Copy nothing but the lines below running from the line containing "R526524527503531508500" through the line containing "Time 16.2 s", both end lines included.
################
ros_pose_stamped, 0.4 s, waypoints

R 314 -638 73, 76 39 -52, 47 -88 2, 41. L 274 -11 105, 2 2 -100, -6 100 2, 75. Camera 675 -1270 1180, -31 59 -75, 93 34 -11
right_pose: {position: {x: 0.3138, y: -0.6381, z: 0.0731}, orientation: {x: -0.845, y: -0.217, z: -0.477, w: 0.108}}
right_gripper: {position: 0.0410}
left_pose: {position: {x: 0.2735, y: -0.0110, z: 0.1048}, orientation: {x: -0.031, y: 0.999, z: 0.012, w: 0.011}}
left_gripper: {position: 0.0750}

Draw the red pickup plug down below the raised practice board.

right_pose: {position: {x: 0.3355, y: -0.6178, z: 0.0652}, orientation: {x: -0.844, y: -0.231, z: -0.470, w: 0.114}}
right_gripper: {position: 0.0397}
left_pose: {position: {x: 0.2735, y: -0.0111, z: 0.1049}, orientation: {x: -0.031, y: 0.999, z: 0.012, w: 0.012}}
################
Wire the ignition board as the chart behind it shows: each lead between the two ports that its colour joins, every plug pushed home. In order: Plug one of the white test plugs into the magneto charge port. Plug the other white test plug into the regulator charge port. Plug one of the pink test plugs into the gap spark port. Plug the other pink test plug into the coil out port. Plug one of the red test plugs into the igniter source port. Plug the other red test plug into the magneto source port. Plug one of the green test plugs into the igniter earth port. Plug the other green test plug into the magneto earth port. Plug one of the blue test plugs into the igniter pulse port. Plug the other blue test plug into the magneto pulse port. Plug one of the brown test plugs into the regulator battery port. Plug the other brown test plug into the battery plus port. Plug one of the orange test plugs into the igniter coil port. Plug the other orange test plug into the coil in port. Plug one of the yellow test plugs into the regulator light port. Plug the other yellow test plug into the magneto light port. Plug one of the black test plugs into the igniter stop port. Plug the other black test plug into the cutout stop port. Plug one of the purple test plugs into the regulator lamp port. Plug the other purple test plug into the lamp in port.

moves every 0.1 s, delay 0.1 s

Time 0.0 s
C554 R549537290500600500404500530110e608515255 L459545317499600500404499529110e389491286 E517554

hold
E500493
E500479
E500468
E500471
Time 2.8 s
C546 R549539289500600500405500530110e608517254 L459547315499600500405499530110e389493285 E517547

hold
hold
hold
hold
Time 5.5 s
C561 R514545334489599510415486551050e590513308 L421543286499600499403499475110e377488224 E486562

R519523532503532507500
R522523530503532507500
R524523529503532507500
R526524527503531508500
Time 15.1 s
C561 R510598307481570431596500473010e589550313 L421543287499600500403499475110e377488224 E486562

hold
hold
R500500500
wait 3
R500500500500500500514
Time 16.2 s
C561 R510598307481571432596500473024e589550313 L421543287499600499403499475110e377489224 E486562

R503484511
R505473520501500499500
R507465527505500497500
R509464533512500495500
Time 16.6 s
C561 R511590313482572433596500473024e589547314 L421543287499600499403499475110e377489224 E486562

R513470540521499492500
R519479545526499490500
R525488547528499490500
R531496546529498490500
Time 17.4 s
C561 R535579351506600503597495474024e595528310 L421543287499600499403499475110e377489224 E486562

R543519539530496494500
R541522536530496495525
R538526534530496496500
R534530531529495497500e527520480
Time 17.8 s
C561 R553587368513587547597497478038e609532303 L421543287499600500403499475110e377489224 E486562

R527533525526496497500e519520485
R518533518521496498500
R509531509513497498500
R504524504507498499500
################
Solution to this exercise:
R526524527503531508500
Time 15.1 s
C561 R510598307481570431596500473010e589550313 L421543287499600500403499475110e377488224 E486562

hold
hold
R500500500
wait 3
R500500500500500500514
Time 16.2 s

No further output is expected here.